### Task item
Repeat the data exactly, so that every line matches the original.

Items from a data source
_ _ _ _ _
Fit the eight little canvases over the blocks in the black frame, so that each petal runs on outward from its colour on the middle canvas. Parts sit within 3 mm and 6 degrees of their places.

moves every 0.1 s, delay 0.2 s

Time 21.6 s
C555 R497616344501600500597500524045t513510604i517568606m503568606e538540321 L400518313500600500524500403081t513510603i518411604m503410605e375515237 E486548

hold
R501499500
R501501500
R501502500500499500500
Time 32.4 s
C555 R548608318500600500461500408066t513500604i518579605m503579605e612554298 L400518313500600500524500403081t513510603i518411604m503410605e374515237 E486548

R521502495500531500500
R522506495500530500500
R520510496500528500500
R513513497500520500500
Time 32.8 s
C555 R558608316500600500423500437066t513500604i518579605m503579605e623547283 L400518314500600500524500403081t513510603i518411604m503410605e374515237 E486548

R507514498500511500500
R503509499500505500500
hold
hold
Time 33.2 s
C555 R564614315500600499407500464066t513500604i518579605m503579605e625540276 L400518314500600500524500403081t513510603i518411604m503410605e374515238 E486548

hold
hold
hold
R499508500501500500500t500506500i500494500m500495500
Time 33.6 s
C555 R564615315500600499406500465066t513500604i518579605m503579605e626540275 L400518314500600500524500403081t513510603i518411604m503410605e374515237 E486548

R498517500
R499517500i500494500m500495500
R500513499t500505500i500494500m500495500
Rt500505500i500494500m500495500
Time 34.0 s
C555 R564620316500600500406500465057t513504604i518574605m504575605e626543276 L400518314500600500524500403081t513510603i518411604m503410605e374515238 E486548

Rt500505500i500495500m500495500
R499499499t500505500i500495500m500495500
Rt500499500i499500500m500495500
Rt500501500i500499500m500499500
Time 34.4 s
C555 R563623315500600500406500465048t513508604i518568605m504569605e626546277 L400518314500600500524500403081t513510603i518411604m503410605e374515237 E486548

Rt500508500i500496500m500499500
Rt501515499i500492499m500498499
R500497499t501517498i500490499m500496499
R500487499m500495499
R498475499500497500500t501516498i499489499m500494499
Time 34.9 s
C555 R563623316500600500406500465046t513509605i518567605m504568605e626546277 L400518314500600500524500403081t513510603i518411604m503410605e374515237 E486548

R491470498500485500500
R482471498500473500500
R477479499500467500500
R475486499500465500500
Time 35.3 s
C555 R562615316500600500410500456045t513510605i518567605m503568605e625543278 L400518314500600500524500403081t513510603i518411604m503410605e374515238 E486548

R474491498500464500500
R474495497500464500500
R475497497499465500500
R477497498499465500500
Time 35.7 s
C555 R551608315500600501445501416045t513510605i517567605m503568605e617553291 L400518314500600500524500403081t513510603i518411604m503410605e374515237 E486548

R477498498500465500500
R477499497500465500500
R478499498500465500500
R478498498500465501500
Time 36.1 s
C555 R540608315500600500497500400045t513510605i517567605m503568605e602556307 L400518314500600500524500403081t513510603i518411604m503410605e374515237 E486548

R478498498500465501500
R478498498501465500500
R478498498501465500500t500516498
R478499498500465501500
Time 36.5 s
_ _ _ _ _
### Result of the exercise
Fit the eight little canvases over the blocks in the black frame, so that each petal runs on outward from its colour on the middle canvas. Parts sit within 3 mm and 6 degrees of their places.

moves every 0.1 s, delay 0.2 s

Time 21.6 s
C555 R497616344501600500597500524045t513510604i517568606m503568606e538540321 L400518313500600500524500403081t513510603i518411604m503410605e375515237 E486548

hold
R501499500
R501501500
R501502500500499500500
Time 32.4 s
C555 R548608318500600500461500408066t513500604i518579605m503579605e612554298 L400518313500600500524500403081t513510603i518411604m503410605e374515237 E486548

R521502495500531500500
R522506495500530500500
R520510496500528500500
R513513497500520500500
Time 32.8 s
C555 R558608316500600500423500437066t513500604i518579605m503579605e623547283 L400518314500600500524500403081t513510603i518411604m503410605e374515237 E486548

R507514498500511500500
R503509499500505500500
hold
hold
Time 33.2 s
C555 R564614315500600499407500464066t513500604i518579605m503579605e625540276 L400518314500600500524500403081t513510603i518411604m503410605e374515238 E486548

hold
hold
hold
R499508500501500500500t500506500i500494500m500495500
Time 33.6 s
C555 R564615315500600499406500465066t513500604i518579605m503579605e626540275 L400518314500600500524500403081t513510603i518411604m503410605e374515237 E486548

R498517500
R499517500i500494500m500495500
R500513499t500505500i500494500m500495500
Rt500505500i500494500m500495500
Time 34.0 s
C555 R564620316500600500406500465057t513504604i518574605m504575605e626543276 L400518314500600500524500403081t513510603i518411604m503410605e374515238 E486548

Rt500505500i500495500m500495500
R499499499t500505500i500495500m500495500
Rt500499500i499500500m500495500
Rt500501500i500499500m500499500
Time 34.4 s
C555 R563623315500600500406500465048t513508604i518568605m504569605e626546277 L400518314500600500524500403081t513510603i518411604m503410605e374515237 E486548

Rt500508500i500496500m500499500
Rt501515499i500492499m500498499
R500497499t501517498i500490499m500496499
R500487499m500495499
R498475499500497500500t501516498i499489499m500494499
Time 34.9 s
C555 R563623316500600500406500465046t513509605i518567605m504568605e626546277 L400518314500600500524500403081t513510603i518411604m503410605e374515237 E486548

R491470498500485500500
R482471498500473500500
R477479499500467500500
R475486499500465500500
Time 35.3 s
C555 R562615316500600500410500456045t513510605i518567605m503568605e625543278 L400518314500600500524500403081t513510603i518411604m503410605e374515238 E486548

R474491498500464500500
R474495497500464500500
R475497497499465500500
R477497498499465500500
Time 35.7 s
C555 R551608315500600501445501416045t513510605i517567605m503568605e617553291 L400518314500600500524500403081t513510603i518411604m503410605e374515237 E486548

R477498498500465500500
R477499497500465500500
R478499498500465500500
R478498498500465501500
Time 36.1 s
C555 R540608315500600500497500400045t513510605i517567605m503568605e602556307 L400518314500600500524500403081t513510603i518411604m503410605e374515237 E486548

R478498498500465501500
R478498498501465500500
R478498498501465500500t500516498
R478499498500465501500
Time 36.5 s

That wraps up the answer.